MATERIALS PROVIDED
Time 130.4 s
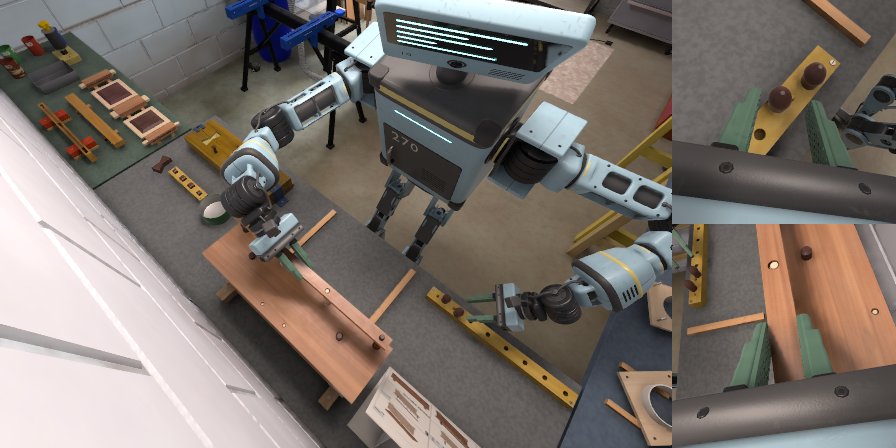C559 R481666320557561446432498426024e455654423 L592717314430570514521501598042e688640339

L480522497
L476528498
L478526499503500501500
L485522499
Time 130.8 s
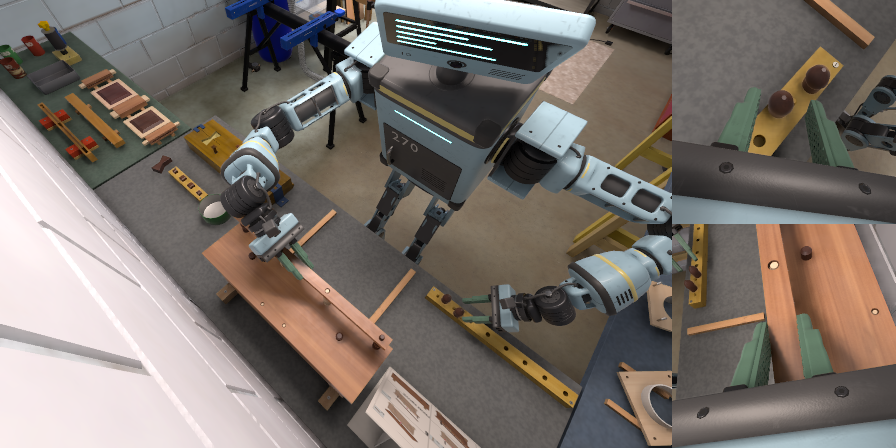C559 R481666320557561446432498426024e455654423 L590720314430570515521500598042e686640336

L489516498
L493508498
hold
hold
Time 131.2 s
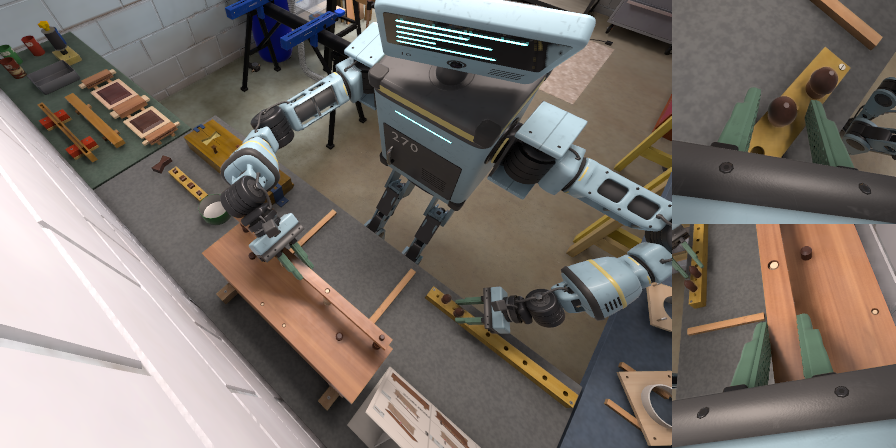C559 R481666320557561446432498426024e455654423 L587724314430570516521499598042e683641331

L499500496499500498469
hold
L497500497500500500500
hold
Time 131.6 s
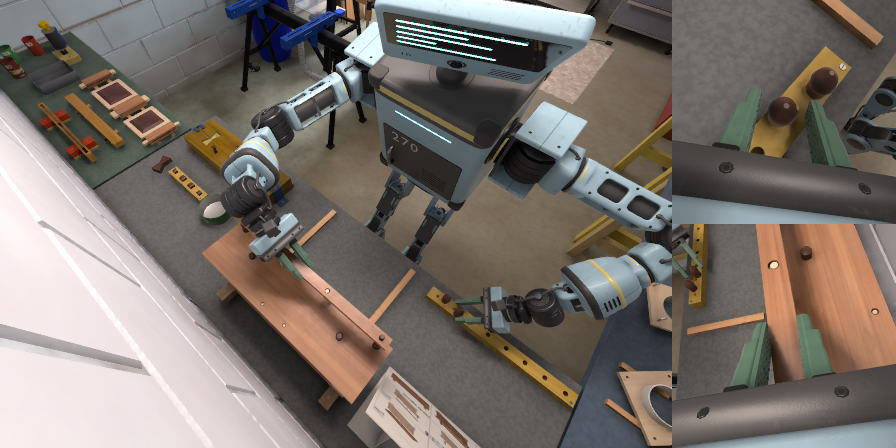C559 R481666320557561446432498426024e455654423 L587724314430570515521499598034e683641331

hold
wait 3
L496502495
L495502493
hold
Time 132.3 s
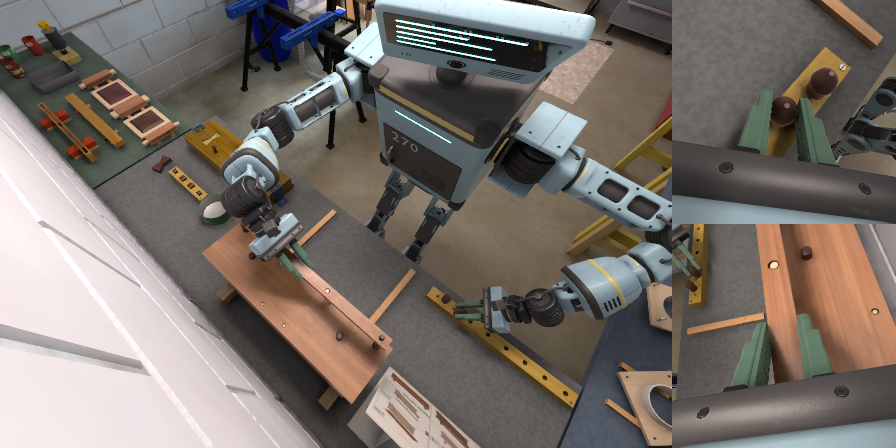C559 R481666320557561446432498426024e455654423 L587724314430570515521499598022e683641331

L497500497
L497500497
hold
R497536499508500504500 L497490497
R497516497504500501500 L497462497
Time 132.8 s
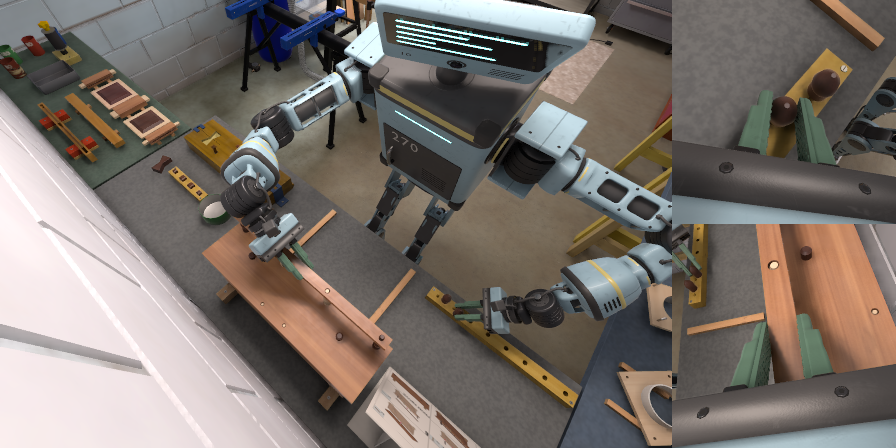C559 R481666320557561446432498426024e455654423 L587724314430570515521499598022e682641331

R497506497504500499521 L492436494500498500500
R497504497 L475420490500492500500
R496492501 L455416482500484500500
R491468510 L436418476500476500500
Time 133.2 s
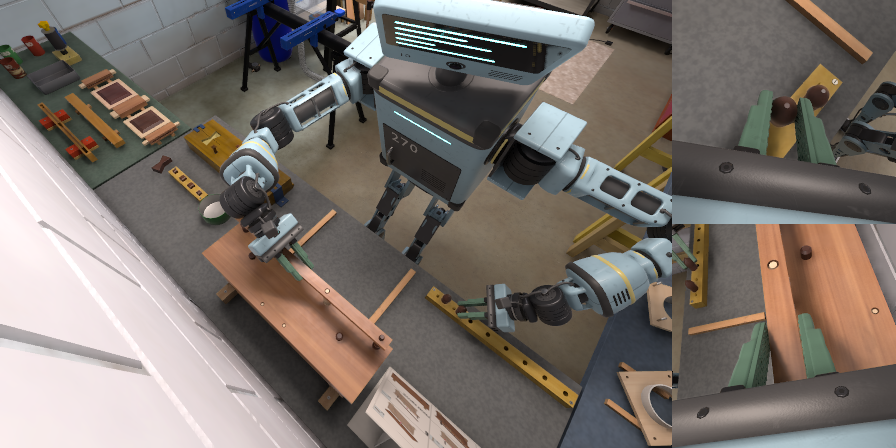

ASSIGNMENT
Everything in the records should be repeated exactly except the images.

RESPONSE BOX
Time 130.4 s
C559 R481666320557561446432498426024e455654423 L592717314430570514521501598042e688640339

L480522497
L476528498
L478526499503500501500
L485522499
Time 130.8 s
C559 R481666320557561446432498426024e455654423 L590720314430570515521500598042e686640336

L489516498
L493508498
hold
hold
Time 131.2 s
C559 R481666320557561446432498426024e455654423 L587724314430570516521499598042e683641331

L499500496499500498469
hold
L497500497500500500500
hold
Time 131.6 s
C559 R481666320557561446432498426024e455654423 L587724314430570515521499598034e683641331

hold
wait 3
L496502495
L495502493
hold
Time 132.3 s
C559 R481666320557561446432498426024e455654423 L587724314430570515521499598022e683641331

L497500497
L497500497
hold
R497536499508500504500 L497490497
R497516497504500501500 L497462497
Time 132.8 s
C559 R481666320557561446432498426024e455654423 L587724314430570515521499598022e682641331

R497506497504500499521 L492436494500498500500
R497504497 L475420490500492500500
R496492501 L455416482500484500500
R491468510 L436418476500476500500
Time 133.2 s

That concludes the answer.